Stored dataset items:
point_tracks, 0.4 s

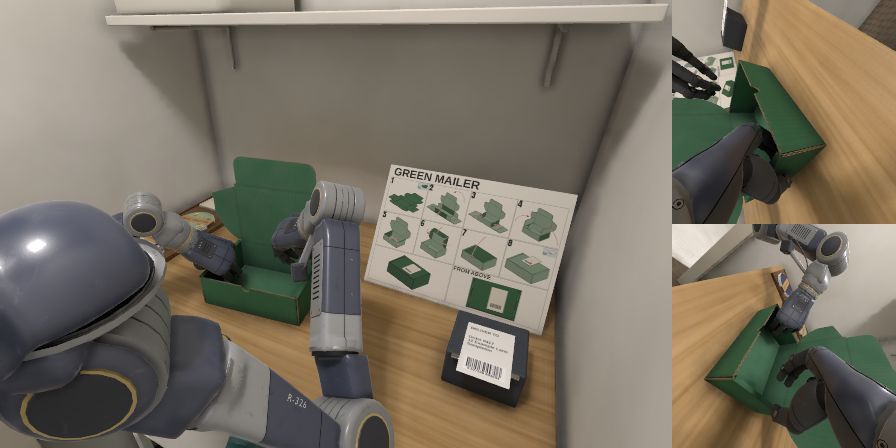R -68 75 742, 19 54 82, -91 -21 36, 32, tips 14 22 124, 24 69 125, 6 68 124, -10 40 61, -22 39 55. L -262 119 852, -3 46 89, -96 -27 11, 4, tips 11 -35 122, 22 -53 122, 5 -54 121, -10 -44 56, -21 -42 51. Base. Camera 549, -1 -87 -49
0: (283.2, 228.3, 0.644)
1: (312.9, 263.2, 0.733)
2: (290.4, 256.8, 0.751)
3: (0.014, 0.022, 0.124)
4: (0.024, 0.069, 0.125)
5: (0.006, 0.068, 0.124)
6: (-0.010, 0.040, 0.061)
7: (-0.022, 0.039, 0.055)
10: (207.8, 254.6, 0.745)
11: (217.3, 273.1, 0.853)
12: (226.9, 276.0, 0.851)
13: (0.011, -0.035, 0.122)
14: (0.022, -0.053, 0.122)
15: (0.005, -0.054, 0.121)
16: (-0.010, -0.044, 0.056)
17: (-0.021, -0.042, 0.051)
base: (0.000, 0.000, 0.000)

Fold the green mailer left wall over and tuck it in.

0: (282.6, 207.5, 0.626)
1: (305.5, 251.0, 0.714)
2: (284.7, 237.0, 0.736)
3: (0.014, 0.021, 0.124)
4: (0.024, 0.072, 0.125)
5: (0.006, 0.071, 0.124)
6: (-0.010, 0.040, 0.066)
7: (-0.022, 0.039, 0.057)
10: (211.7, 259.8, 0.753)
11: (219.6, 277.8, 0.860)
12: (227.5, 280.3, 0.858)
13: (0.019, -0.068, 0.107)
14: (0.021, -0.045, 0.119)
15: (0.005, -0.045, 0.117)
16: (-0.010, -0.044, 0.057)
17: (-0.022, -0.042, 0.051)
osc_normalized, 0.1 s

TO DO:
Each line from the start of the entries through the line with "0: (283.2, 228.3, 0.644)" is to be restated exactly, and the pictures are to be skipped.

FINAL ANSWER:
point_tracks, 0.4 s

R -68 75 742, 19 54 82, -91 -21 36, 32, tips 14 22 124, 24 69 125, 6 68 124, -10 40 61, -22 39 55. L -262 119 852, -3 46 89, -96 -27 11, 4, tips 11 -35 122, 22 -53 122, 5 -54 121, -10 -44 56, -21 -42 51. Base. Camera 549, -1 -87 -49
0: (283.2, 228.3, 0.644)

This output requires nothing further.